Posted by steve.titch at 01:14 PM
The Smoky Skies
Modern-day lepers will soon have an airline all their own:
- A new airline for smokers only is scheduled to make its first flights in March 2007.
Smintair (Smokers' International Airways) has been founded by a German businessman, Alexander W. Schoppmann, in the hope of attracting the Asian business market as well as pro-smoking Europeans. Smintair plans to fly jumbo jets with 30 first-class and 108 business-class seats equipped with televisions, DVDs, gourmet food and "charming and beautiful" flight attendants. And ashtrays, of course.
Article here, and from the Smintair website:
- Allowing our guests to smoke is one of the freedoms we are happily prepared to grant. Non-smokers will find the cabin air more refreshing than on any other flight with any other airline, as SMINTAIR adds fresh outside air to the conditioning system! This is more expensive, as it burns more fuel, but it is seen as an additional service to our guests.
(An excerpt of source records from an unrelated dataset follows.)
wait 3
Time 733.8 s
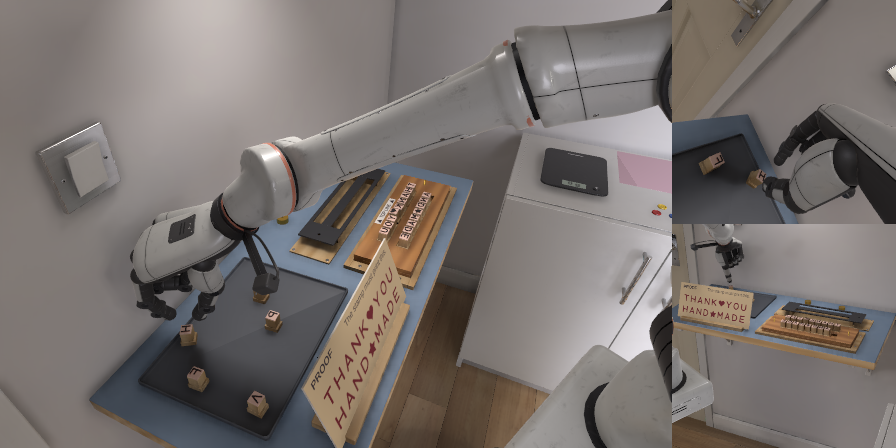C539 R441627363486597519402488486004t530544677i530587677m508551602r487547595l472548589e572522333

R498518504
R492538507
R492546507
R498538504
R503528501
Related: A Pack of Lies: The Surgeon General hypes the hazards of second-hand smoke
Posted by tedb at 10:27 AM
July 11, 2006
Light rail or light rail?
- The Bellevue City Council on Monday night became the fourth Eastside government to say it favors light rail over buses for a high-capacity transit line planned from Seattle to Redmond.
…
The vote was 5-2, with councilmen Don Davidson and Conrad Lee voting no. Davidson said the question posed by Sound Transit — either light rail or bus rapid transit that would later be converted to light rail — was unfair and slanted.
"Sound Transit asks, 'Do you want light rail or do you want light rail?' " Davidson said. "We don't have any choice."
Article here.
Related: Seattle’s Monophor
Posted by tedb at 04:20 PM
Idle-free or idle-full?
It is always worth noting environmental regulations that aren’t being pioneered in California:
The Idaho Department of Environmental Quality wants drivers to turn their cars off rather than let them idle.[…]
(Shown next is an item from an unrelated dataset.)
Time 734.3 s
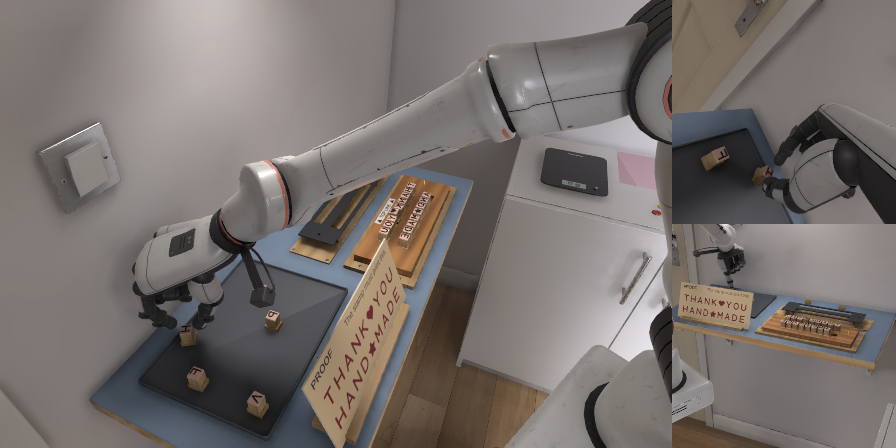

Nampa Mayor Tom Dale said Monday he hasn’t yet heard from the DEQ, but that he thinks it would be good to encourage people to turn their cars off if they have a chance.[…]
According to the U.S. Environmental Protection Agency, it is more gas-efficient to turn the engine off and restart the vehicle if idling is expected to last more than 30 seconds.
A number of New England states and Canadian provinces have no-idling zones for personal vehicles in urban areas. To implement this sort of policy in California, however, would mean telling millions of Californians stuck in traffic on a daily basis to shut off their engines—permanently.
Posted by skaidra at 11:27 AM
The Starbucksization of McDonald’s
With so much heart-healthy talk and its new veggie-heavy ad campaign, you might forget that McDonald’s still sells big, gooey burgers.
Otis White addresses (3rd item down) some of the other changes going on at the Golden Arches. Would you believe wi-fi, moveable fake-leather chairs and fireplaces?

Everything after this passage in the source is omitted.